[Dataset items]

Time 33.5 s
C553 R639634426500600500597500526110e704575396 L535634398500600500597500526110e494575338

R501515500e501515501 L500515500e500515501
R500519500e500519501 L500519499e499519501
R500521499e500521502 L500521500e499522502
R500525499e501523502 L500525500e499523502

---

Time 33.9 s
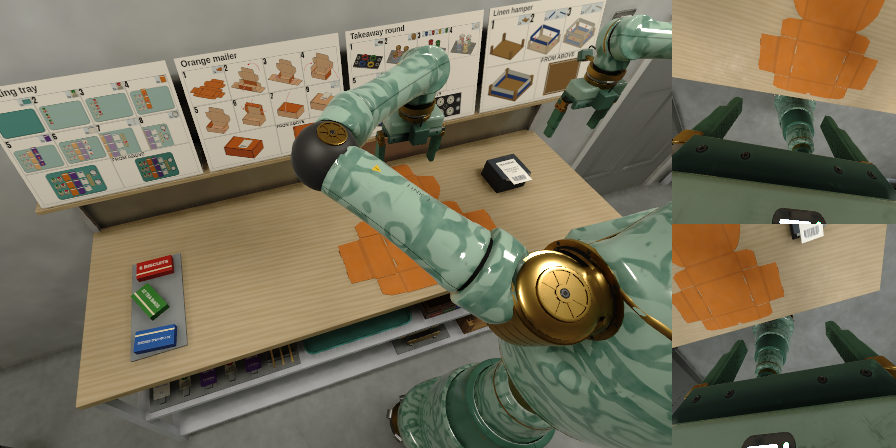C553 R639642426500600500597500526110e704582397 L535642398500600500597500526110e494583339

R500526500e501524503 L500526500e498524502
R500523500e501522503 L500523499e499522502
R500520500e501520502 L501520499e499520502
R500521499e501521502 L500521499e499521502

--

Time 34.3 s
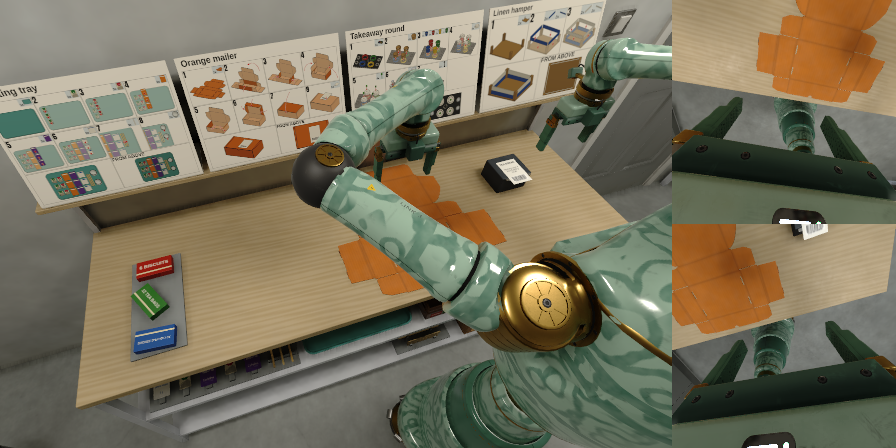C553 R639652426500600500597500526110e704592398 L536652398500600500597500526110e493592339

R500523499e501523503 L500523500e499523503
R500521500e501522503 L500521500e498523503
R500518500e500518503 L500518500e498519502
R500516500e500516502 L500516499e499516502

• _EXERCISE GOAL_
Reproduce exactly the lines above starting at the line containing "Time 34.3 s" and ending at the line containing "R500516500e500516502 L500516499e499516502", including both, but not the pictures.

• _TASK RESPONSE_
Time 34.3 s
C553 R639652426500600500597500526110e704592398 L536652398500600500597500526110e493592339

R500523499e501523503 L500523500e499523503
R500521500e501522503 L500521500e498523503
R500518500e500518503 L500518500e498519502
R500516500e500516502 L500516499e499516502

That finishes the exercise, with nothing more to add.